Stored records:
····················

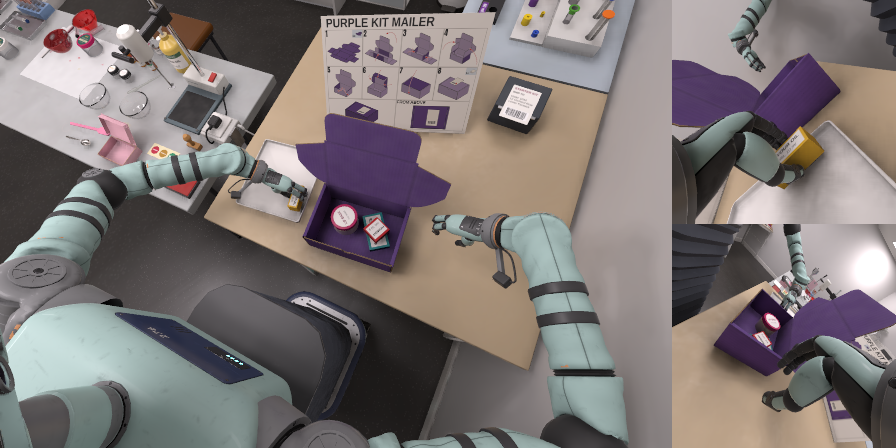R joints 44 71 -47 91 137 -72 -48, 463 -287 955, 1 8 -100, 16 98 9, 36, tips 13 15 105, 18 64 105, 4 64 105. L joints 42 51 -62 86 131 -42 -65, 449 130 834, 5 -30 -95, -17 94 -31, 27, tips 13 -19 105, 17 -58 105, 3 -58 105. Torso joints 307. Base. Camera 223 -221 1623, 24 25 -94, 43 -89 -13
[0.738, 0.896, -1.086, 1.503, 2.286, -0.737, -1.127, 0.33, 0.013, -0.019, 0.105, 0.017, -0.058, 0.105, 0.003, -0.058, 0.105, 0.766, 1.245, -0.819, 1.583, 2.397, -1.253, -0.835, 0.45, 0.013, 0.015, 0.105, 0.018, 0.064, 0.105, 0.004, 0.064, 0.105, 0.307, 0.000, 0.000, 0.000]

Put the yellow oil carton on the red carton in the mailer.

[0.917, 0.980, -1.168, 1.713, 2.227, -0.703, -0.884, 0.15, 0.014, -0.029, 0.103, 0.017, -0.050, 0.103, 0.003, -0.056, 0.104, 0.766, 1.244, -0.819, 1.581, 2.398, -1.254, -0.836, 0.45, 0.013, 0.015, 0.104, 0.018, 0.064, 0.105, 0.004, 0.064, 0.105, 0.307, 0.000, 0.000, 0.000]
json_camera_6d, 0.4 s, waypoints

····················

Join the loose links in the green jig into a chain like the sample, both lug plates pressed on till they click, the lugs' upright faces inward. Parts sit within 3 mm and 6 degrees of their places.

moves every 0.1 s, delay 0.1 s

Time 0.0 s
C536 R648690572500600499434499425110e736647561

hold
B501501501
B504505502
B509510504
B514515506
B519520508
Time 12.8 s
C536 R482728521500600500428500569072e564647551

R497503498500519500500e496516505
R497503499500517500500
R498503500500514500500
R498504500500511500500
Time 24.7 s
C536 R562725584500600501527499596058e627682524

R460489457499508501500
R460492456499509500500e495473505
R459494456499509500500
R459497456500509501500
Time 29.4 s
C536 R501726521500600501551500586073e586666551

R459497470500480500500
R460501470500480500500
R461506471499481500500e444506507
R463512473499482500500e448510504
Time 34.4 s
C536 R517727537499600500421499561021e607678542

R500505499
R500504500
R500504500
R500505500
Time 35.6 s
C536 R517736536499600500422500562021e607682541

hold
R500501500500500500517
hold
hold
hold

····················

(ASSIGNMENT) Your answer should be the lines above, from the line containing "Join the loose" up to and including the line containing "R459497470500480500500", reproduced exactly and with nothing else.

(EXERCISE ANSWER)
Join the loose links in the green jig into a chain like the sample, both lug plates pressed on till they click, the lugs' upright faces inward. Parts sit within 3 mm and 6 degrees of their places.

moves every 0.1 s, delay 0.1 s

Time 0.0 s
C536 R648690572500600499434499425110e736647561

hold
B501501501
B504505502
B509510504
B514515506
B519520508
Time 12.8 s
C536 R482728521500600500428500569072e564647551

R497503498500519500500e496516505
R497503499500517500500
R498503500500514500500
R498504500500511500500
Time 24.7 s
C536 R562725584500600501527499596058e627682524

R460489457499508501500
R460492456499509500500e495473505
R459494456499509500500
R459497456500509501500
Time 29.4 s
C536 R501726521500600501551500586073e586666551

R459497470500480500500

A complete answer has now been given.